Искусство девятнадцатого века - Владимир Стасов
Шрифт:
Интервал:
Закладка:
Особенно прискорбно было всегда видеть нелепости которым на столько лет посвятил себя Удэ, когда у тебя перед глазами те превосходные, талантливые, полные правды и естественности картины, которые от времени до времени, словно ненароком, невзначай, исходили из мастерской этого замечательного художника. Таковы, например, чудная картина «Актер» (1898), изображающая одного мюнхенского актера, во весь рост, читающего свою роль и с поднятым кулаком и опущенною головою досадующего, что у него роль не выходит; далее, фигура «Старика», небритого, нечесанного, глупо надменного и стоящего моделью у стула (1898), «Процессия разряженных девочек», идущих с букетами в церкови (1887), этюды детей и т. д.
Последняя четверть XIX века ознаменовалась для германской живописи тем самым явлением, которым она ознаменовалась и для французской: декадентством. Эта была болезнь, которой корень лежал во французской новейшей литературе и которая, казалось бы, должна была поэтому проявить главный свой развал и главную губительную свою силу во Франции, но на деле вышло не так. Вышло, что декадентство, прошумев довольно изрядно во Франции, Бельгии, Англии, а отчасти и в некоторых второстепенных странах Европы, везде склонилось к своему закату, но нигде не выкинуло таких многочисленных отпрысков и ветвей, как в Германии, нигде оно не поселилось в умах своих сектантов с таким упорством, упрямством и неподатливостью, как в Германии.
Французские декаденты по части литературы долго и много провозглашали в стихах и прозе свои новоизобретенные принципы, свои, словно с какого-то Синая свалившиеся, скрижали завета.
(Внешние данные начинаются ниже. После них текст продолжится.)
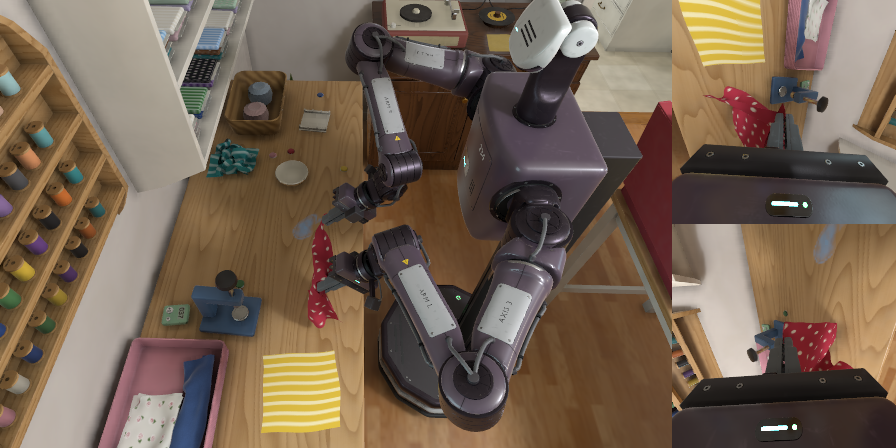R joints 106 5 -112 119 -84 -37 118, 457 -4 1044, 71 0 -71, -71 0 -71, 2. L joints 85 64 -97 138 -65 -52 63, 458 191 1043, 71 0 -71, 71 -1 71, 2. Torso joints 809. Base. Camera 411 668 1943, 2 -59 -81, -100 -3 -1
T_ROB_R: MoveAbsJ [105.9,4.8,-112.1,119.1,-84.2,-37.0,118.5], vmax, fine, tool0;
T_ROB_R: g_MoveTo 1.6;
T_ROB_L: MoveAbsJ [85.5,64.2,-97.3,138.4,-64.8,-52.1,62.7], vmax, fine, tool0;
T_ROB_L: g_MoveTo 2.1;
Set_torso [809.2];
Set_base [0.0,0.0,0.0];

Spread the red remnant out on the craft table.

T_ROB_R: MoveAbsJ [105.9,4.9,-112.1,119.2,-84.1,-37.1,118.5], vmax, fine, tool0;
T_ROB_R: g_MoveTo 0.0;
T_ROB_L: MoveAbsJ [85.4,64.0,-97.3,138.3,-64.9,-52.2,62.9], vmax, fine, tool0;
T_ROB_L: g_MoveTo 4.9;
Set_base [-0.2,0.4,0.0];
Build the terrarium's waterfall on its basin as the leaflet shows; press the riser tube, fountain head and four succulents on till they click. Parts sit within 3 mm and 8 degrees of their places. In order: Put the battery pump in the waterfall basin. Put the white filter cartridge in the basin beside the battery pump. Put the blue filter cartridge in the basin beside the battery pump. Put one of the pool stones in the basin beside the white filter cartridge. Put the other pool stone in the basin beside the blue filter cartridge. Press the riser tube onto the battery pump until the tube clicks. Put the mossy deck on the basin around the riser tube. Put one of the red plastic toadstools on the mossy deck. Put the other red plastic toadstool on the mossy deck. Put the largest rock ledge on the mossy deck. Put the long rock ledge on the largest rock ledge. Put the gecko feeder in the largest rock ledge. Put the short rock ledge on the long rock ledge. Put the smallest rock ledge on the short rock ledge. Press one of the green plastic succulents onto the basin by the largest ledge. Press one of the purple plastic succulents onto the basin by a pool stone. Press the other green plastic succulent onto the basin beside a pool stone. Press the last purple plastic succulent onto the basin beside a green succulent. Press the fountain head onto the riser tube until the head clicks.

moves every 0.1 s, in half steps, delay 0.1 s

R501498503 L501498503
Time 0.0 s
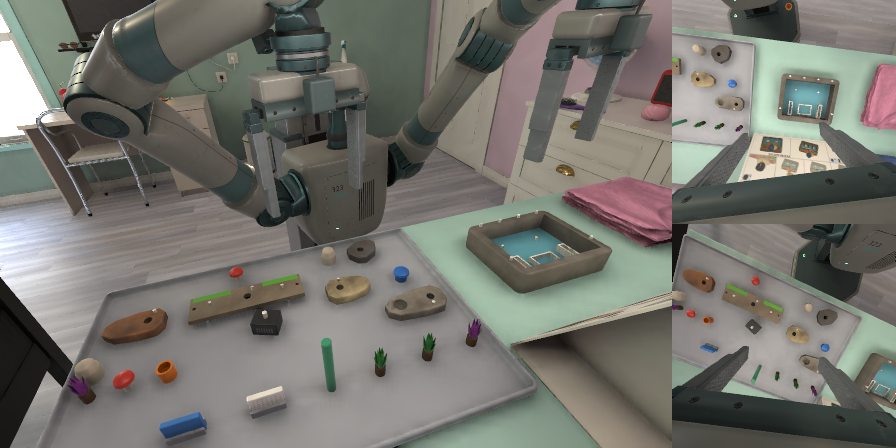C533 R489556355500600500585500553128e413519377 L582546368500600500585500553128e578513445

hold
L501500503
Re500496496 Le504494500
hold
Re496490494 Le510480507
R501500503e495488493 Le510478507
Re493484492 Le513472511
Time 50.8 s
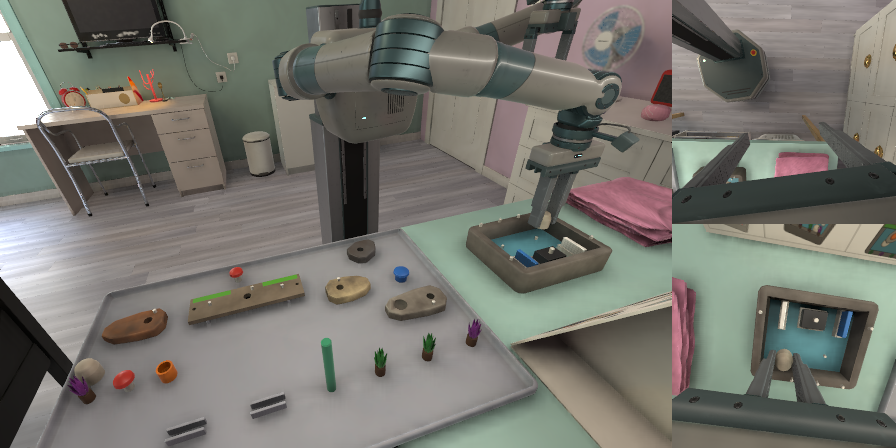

Все прежнее искусство, вся прежняя литература и поэзия — никуда более не годятся. Их время прошло. Реализм, жизненная правда жизни, изображение существующего и существовавшего — все это нечто отсталое и ненужное. Нужны новые задачи, но также нужен и новый язык для их высказания. Прежние задачи, взятые из истории, из действительной жизни, из природы, не в состоянии уже удовлетворять нынешнего человека, это все только нечто грубое и телесное, материальное, будничное; надо теперь итти в глубь вещей, в глубь человеческой натуры, в корни существа нашего, надо вывести на свет сокровеннейшие наши чувствования, таинственнейшие мотивы нашего существования, наши мечты, упования, надежды; душа должна заменить тело, нервы и фибры — стать на место мускулов, мыслей и сознания; все эфирное, бестелесное, тончайшее — должно вытеснить то, что было до сих пор представляемо простого, здорового, осязаемого, определенного. Наконец, в общем, все существующее, действительное должно было, в литературе и поэзии, сойти со сцены и уничтожиться, а на его месте водвориться и царить в полной силе только то, что существует, но что мы должны желать и ожидать. Сообразно с такими задачами, и самый язык литературы и поэзии должен был совершенно измениться. Он оказывался, для новых сектантов, слишком простым и естественным, а потому и чересчур обыкновенным и прозаичным. Для необычайных мыслей и картин нужны были и необычайные слова и выражения. И вследствие того новейшая французская поэзия, хотя далеко г и не вся, однакоже в значительной доле, наполнилась в 70-х и 80-х годах XIX столетия таким сумбуром картин, представлений к выражений, с которыми навряд ли что может сравниться во все предыдущие эпохи. Насильственность, придуманность, искусственность, и натянутость мыслей, глубокий мрак текста, подобный дремучему какому-то, непроходимому лесу, вычурность и выкрученность каждой фразы, каждого образа, особенная любовь к гнилым трупам и перековерканным людям, к зачумленным запахам и изуродованным ощущениям, пристрастие ко всему мистическому, безумно-таинственному и безобразному — все это казалось новым французским литераторам чем-то милым, интересным и аппетитным. Известная доля публики принялась тоже находить все подобные «новым», прекрасным, желанным и дорогим.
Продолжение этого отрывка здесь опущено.